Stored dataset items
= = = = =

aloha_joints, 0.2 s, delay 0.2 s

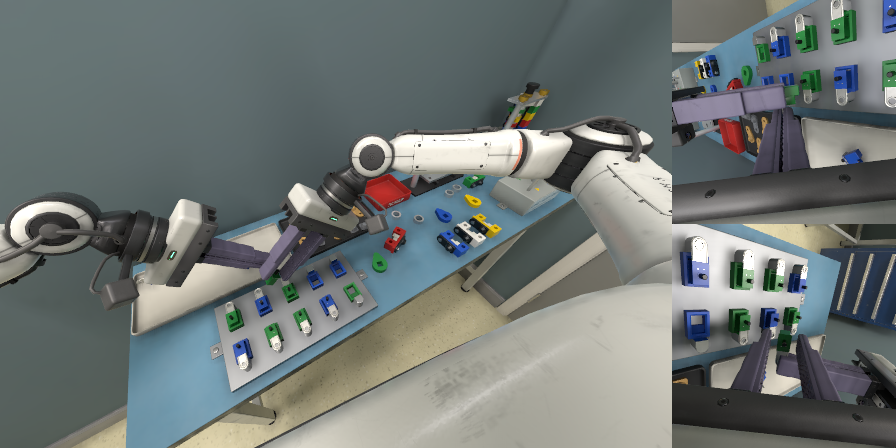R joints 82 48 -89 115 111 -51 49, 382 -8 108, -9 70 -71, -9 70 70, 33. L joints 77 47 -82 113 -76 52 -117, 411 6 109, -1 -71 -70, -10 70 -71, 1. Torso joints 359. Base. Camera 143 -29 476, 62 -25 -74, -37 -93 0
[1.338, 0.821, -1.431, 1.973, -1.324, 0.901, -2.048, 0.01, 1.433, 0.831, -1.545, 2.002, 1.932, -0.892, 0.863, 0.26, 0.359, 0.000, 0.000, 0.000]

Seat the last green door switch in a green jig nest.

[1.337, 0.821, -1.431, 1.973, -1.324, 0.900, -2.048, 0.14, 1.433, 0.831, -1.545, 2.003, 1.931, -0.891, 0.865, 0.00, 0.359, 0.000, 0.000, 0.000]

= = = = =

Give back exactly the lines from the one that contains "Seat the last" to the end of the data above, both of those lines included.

Seat the last green door switch in a green jig nest.

[1.337, 0.821, -1.431, 1.973, -1.324, 0.900, -2.048, 0.14, 1.433, 0.831, -1.545, 2.003, 1.931, -0.891, 0.865, 0.00, 0.359, 0.000, 0.000, 0.000]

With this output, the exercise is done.